Whether or not it was the best idea I ever had, I went with Angelique to a porn mart down the street from the club in Tallahassee. It was a cheeky thing to do, completely in risque fun and with a veritable stranger (albeit a good looking one), though she had made it clear to me that at any time I wanted to ditch the scene, and for that matter our clothes, she would accomodate.

And I entertained the idea, if only at arms length, chewing on it like a warm rubber band. Having a kid does things to certain aspects of life at home. This could have been a perfect storm.

Ultimately, I never acted on any such urges. It was a short diversion and a ninety-second walk up the sidewalk to break the drudge of tour and even though I did feel a bit guilty about the whole ordeal, I was able to rationalize it by saying I ultimately never acted on any such urges. I merely danced around the flame, that's all. It was a game.

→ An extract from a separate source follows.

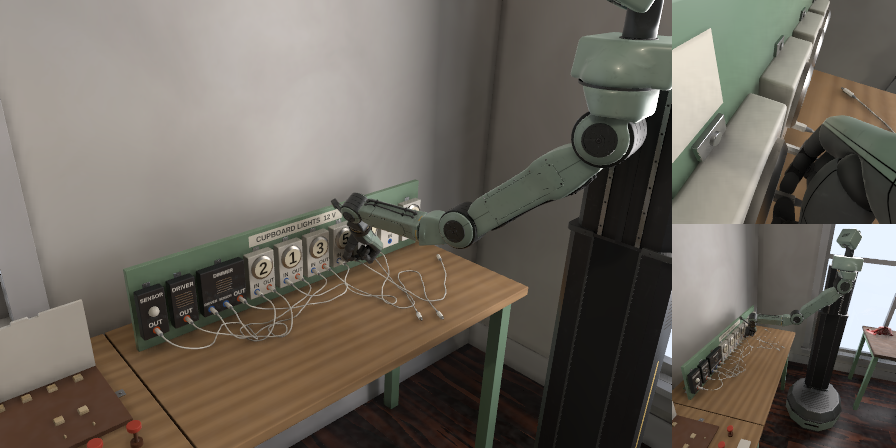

It did, however, cause me to wonder if I had opened a proverbial little red door, and maybe the next time I'd find myself in a similar situation I'd subsequently find myself on a dark van bench drenched in the smell of legs and hair with a stomach full of regret I'd have to drink away.

I put it out of my mind and Angelique left without incident.

Besides, my sex was on the stage. Maybe it was no coincidence that I now wore black gloves onstage, "rapist gloves" as some of the other guys used to call them. Performances were anymore a giant hatefuck directed in the direction of the smalls seas of apathetic faces dotting the lonely 200-cap landscapes we found ourselves in night after night.

I never turned my back on the audience anymore. They were a spotty wall of flesh that I constantly pushed against. And the more I did it, the more they seemed to pay attention.

If performing the way I did was a felonious offense, I'd just tell the cops "they asked for it."